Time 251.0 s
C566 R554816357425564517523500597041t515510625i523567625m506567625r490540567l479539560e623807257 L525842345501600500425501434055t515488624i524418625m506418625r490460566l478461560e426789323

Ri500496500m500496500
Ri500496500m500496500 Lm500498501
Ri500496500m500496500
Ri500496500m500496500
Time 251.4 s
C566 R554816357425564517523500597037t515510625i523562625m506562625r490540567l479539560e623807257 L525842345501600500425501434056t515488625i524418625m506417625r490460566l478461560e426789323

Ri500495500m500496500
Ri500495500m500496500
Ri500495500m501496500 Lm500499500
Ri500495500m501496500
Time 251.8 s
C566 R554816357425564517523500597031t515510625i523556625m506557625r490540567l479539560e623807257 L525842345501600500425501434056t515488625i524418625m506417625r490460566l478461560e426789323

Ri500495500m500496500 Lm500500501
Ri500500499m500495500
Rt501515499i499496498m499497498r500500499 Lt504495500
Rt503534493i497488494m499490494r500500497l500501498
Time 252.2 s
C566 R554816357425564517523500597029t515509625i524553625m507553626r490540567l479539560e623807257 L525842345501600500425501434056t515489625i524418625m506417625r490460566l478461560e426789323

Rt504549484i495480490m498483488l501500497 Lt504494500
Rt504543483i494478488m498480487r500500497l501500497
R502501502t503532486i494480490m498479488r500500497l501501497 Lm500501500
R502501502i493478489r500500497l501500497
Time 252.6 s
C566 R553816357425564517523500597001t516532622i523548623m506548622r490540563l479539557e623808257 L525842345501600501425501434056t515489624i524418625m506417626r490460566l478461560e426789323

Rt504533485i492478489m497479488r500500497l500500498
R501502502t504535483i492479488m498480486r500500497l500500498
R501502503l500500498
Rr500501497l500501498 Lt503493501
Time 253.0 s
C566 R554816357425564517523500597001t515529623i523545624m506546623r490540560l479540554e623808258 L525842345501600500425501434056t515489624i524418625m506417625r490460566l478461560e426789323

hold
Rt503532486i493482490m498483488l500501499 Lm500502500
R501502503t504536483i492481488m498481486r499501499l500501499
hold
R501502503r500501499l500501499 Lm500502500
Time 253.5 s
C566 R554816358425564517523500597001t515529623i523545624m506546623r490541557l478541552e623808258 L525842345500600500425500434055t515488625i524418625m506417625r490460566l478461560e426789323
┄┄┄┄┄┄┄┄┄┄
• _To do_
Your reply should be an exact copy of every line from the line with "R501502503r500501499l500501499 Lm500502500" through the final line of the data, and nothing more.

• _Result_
R501502503r500501499l500501499 Lm500502500
Time 253.5 s
C566 R554816358425564517523500597001t515529623i523545624m506546623r490541557l478541552e623808258 L525842345500600500425500434055t515488625i524418625m506417625r490460566l478461560e426789323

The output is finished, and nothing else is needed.